To enhance WPT system performance under spatial misalignment, contemporary research has primarily focused on two avenues: (1) the design of magnetic couplers, aiming to shape uniform magnetic field distributions to reduce mutual inductance sensitivity to displacement; and (2) the optimization of compensation topologies to mitigate the sensitivity of system output characteristics to mutual inductance variations [
13].
In terms of magnetic coupling design,
Figure 1 provides an overview of representative coil structures commonly used to enhance misalignment tolerance. The double-D (DD) coil structure improves coupling performance by generating two magnetic fields of opposite polarity, but suffers from power transfer blind zones [
14]. The double-D quadrature (DDQ) coil eliminates this blind zone by reconfiguring the DD structure, at the expense of increased wire usage [
15]. The bi-polar (BP) coil reduces the amount of wire while maintaining similar performance to the DDQ coil [
16]. The flat spiral pad (FSP) coil, owing to its single magnetic flux loop across the ferrite cross-section, avoids magnetic flux cancelation during lateral displacement, thereby exhibiting strong misalignment tolerance along the
X-axis; however, its
Y-axis tolerance remains weaker [
17]. To address this issue, the series DD and solenoid pad (SDDP) structure was introduced to improve tolerance in both the X- and Y-directions [
18]. Furthermore, by integrating the FSP structure, researchers proposed the double-solenoid quadrature pad (DSQP) coil, achieving less than 15% mutual inductance fluctuation within 80% of the coil side length [
19]. The double-layer quadrature double-D (DQDD) coil was then developed by orthogonally combining DD coils to generate a periodically rotating magnetic field, enhancing misalignment and angular tolerance [
20]. A dynamic magnetic-field control mechanism based on the DQDD coil was later proposed to further improve spatial focusing capability and maintain high transmission efficiency under large displacement conditions [
21]. In addition, by constructing a uniform magnetic field, a grid-type flat solenoid pad (GFSP) coil was developed to reduce mutual inductance fluctuation during misalignment, representing a significant advancement in improving misalignment tolerance through magnetic coupling design [
22]. These studies indicate that both application-oriented system-level challenges and coil-structure-level innovations play critical roles in enhancing misalignment tolerance in inductive WPT systems [
23,
24].
In terms of compensation topology, simple fundamental structures such as Series-Series (S-S), Series-Parallel (S-P), Parallel-Series (P-S), and Parallel-Parallel (P-P) exhibit high sensitivity to coupling coefficient variation, resulting in severe performance degradation under misalignment [
25]. To reduce the coupling effect between excitation current and mutual inductance, researchers have proposed several high-order compensation networks. The Inductive Capacitive Capacitive-Inductive Capacitive Capacitive (LCC-LCC) topology provides current decoupling from mutual inductance and achieves load-independent constant current output, but requires a large number of compensation components [
26]. The Inductive Capacitive Capacitive-Series (LCC-S) topology retains the decoupling advantage while simplifying the circuit and providing load-independent constant voltage output [
27]. However, high-order compensation topologies only alleviate the impact of mutual inductance variation and still cannot maintain constant output under large misalignment conditions.

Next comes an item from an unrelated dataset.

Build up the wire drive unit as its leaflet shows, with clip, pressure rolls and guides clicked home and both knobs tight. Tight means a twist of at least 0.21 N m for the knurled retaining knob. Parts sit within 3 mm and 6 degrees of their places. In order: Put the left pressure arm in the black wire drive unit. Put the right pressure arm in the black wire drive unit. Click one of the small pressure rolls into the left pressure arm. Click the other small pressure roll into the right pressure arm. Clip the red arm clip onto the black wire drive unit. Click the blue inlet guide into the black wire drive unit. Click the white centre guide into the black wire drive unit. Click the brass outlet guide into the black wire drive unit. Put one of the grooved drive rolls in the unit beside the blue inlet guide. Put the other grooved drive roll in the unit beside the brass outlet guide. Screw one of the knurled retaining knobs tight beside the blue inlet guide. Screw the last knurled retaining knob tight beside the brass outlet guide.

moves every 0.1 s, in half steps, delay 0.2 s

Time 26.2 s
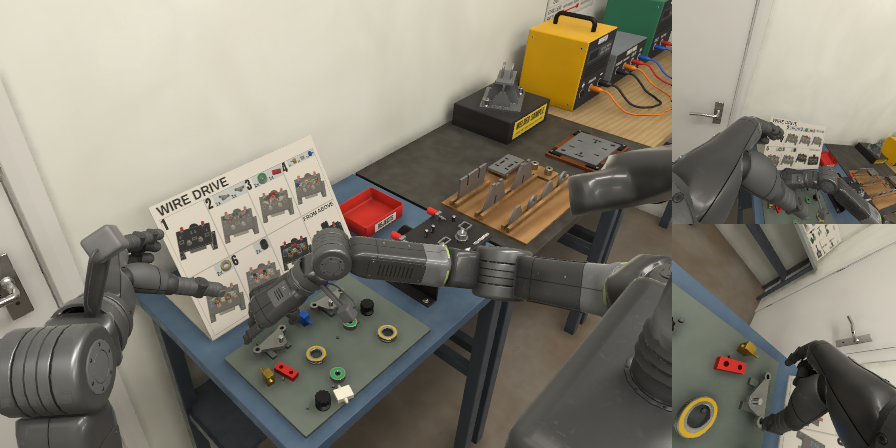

To overcome these limitations, hybrid compensation topologies have been introduced by combining compensation networks with opposite mutual inductance sensitivities. These hybrid structures exploit the complementary output characteristics of the constituent topologies to achieve smoother variations in output voltage or current during misalignment [
28]. Researchers at the University of Auckland combined S-S and LCC-LCC networks in an input-parallel, output-parallel configuration, achieving output power fluctuation below 10% within a certain misalignment range [
29,
30]. Subsequently, they proposed an input-series, output-series configuration, reducing power fluctuation to within 5% [
31]. A topology combining LCC-S and Series-Inductive Capacitive Capacitive (S-LCC) networks in an input-series, output-parallel configuration achieved output voltage fluctuation below 5% for a 775 × 391 mm coil under 160 mm misalignment [
32]. Another hybrid topology combining LCC-LCC and S-S networks in an input-parallel, output-parallel structure achieved similar voltage stability for a 400 × 400 mm coil under 200 mm misalignment [
33]. Researchers at Southwest Jiaotong University further proposed input-parallel, output-series (IPOS) [
34] and input-series, output-parallel (ISOP) [
35] hybrid structures. A recent work [
36] presented a compact dual-coupling SP-S compensated WPT system with misalignment tolerance, which effectively reduced output fluctuation through optimization of the compensation network and resonant parameters. This configuration maintained system compactness without increasing the number of capacitors, addressing the issue of excessive system size and weight. However, for medium- and low-power applications, the use of multiple active devices still leads to increased circuit complexity.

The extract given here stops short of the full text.